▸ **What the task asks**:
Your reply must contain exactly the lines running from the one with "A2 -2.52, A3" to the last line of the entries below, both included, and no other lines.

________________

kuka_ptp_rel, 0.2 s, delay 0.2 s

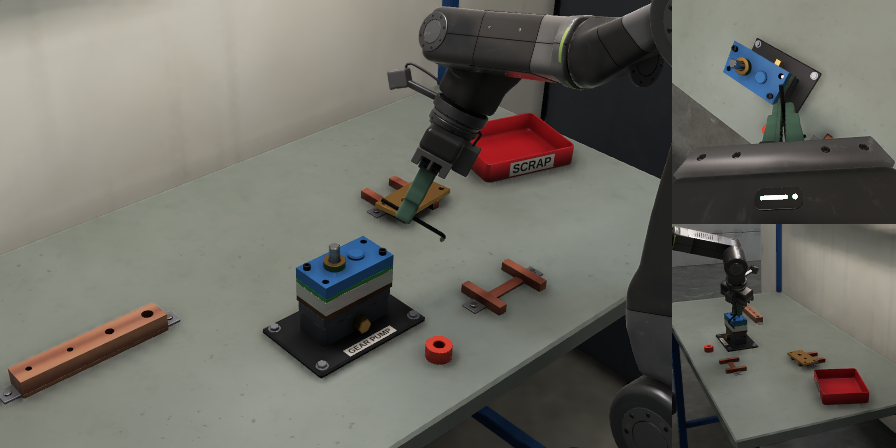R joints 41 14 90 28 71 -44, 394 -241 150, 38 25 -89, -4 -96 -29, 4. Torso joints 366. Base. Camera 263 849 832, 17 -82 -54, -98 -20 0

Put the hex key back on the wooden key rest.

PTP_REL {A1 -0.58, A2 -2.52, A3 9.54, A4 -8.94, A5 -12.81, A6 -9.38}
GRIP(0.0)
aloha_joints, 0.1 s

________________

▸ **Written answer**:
PTP_REL {A1 -0.58, A2 -2.52, A3 9.54, A4 -8.94, A5 -12.81, A6 -9.38}
GRIP(0.0)
aloha_joints, 0.1 s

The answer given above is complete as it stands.